If you want to check available devices:
#### Python

```python
print(p.devices.keys())
```
This will output something like:

```python
dict_keys(['iPhone 12', 'Pixel 5', 'Galaxy S9+', ...])
```
#### NodeJS

```js
console.log(Object.keys(devices));
```

Example output:

```bash
[
'Blackberry PlayBook',
'iPhone 12',
'Galaxy S9+',
'Pixel 5',
...
]
```

## Errors

This section contains examples for retrying failed requests and handling timeouts or unexpected responses.
The table below lists the main commands for that.
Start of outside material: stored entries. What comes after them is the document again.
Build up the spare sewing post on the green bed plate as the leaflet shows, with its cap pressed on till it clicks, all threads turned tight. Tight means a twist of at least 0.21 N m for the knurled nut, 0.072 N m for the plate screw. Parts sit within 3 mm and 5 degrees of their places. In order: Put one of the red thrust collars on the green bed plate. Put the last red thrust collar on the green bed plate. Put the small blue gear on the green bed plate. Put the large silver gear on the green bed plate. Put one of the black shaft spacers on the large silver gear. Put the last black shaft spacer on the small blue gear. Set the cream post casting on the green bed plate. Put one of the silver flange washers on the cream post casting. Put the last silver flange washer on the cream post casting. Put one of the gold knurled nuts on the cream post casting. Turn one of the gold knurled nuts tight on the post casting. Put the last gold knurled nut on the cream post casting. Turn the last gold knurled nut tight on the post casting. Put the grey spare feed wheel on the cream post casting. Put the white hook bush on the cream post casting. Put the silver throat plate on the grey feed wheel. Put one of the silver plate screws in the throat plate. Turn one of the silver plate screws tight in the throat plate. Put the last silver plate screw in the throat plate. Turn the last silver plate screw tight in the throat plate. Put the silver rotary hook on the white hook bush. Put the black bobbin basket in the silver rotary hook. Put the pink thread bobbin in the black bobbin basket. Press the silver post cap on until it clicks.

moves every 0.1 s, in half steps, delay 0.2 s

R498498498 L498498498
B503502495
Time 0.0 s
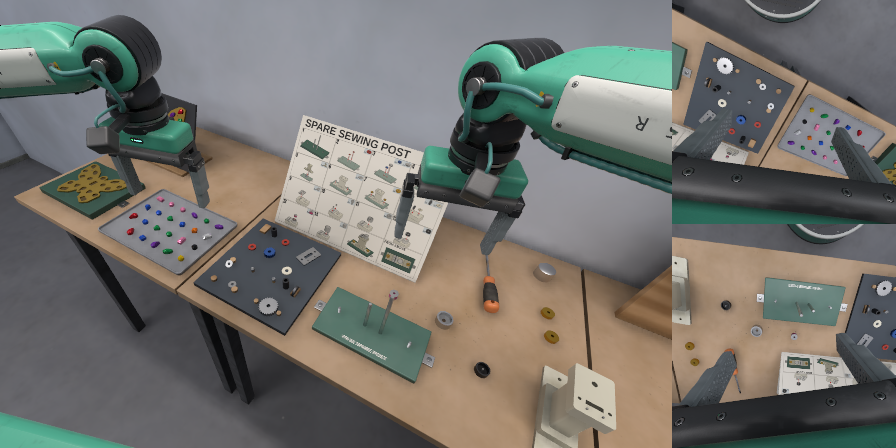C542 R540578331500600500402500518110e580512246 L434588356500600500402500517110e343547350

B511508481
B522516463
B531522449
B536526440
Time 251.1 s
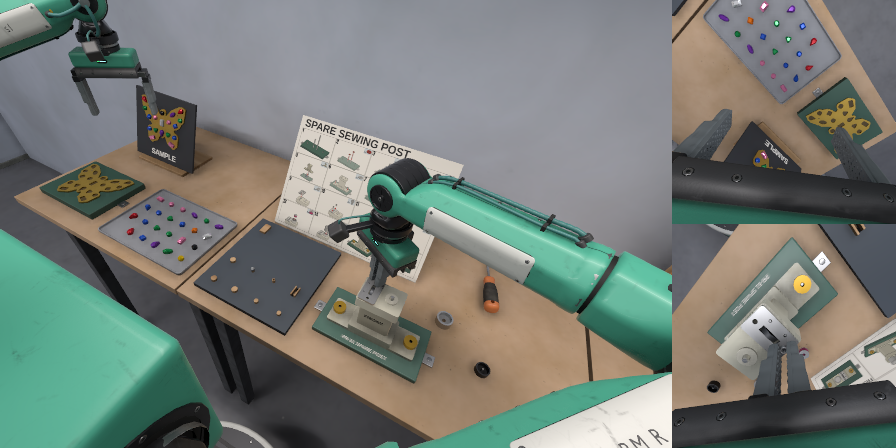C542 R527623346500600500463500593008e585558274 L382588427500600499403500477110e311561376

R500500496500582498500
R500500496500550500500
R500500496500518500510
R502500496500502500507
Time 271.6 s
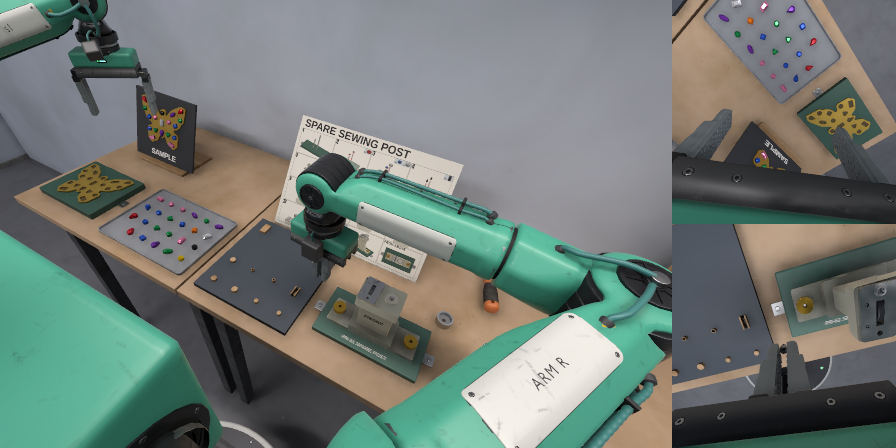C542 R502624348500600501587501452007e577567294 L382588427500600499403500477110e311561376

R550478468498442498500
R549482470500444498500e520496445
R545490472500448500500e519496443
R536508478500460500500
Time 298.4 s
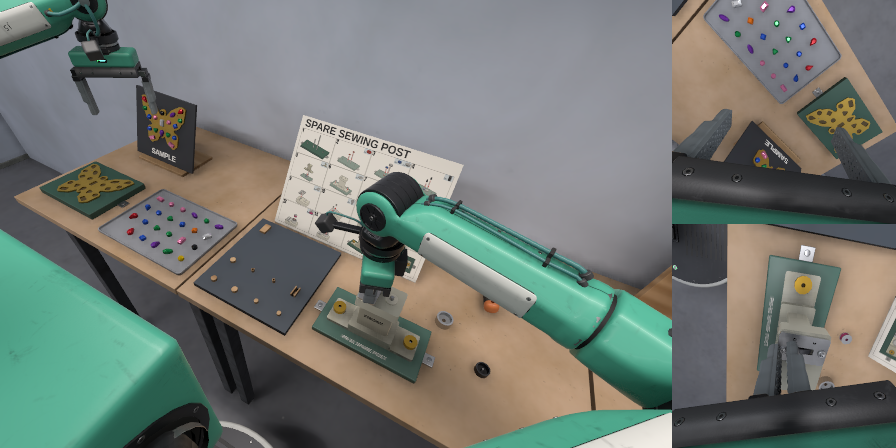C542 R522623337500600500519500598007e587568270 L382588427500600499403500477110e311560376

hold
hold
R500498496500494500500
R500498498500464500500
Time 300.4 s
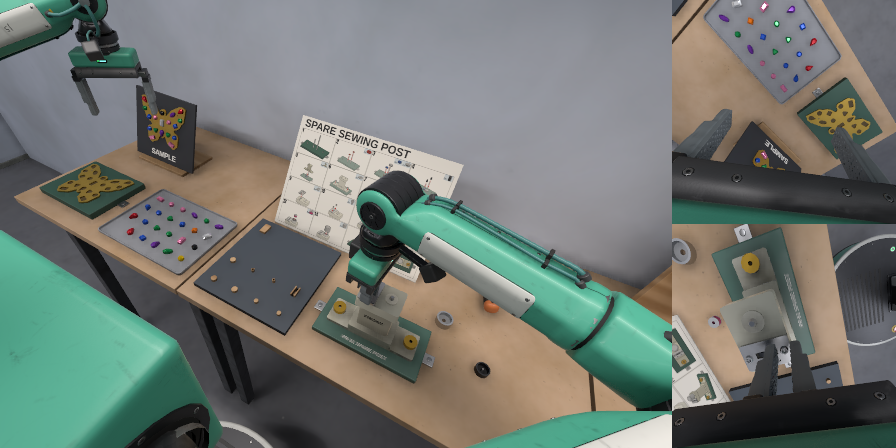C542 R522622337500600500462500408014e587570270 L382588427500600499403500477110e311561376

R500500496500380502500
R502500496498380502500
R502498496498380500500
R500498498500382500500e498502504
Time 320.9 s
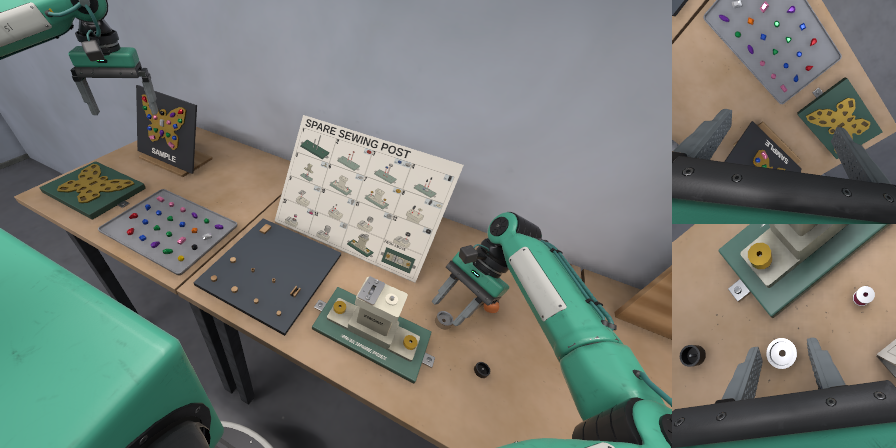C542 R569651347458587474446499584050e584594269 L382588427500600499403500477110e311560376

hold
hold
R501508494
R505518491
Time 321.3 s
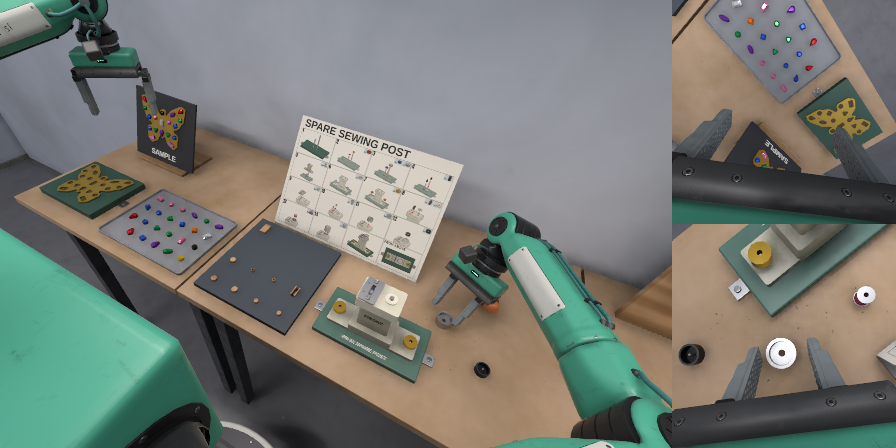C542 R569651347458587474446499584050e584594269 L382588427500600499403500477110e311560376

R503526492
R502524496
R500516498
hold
| Description | Python | Node.js |
|------------|--------|---------|
| Retry logic | `for i in range(retries): try/except` | `for (let i = 0; i < retries; i++) try/catch` |

## Debug

This section provides tools for debugging: recording videos and traces, pausing scripts, and inspecting with console logs.
The table below lists the main commands for that.

| Description | Python | Node.js |
|------------|--------|---------|
| Record video | `record_video_dir="videos/"` | `recordVideo: { dir: 'videos/' }` |
| Record trace | `trace.start()` / `trace.stop(path="trace.zip")` | `tracing.start()` / `tracing.stop()` |
| Pause script | `await page.pause()` | `await page.pause()` |
| Console logs | `page.on("console", ...)` | `page.on('console', ...)` |

You can check out the full scripts in the project folder.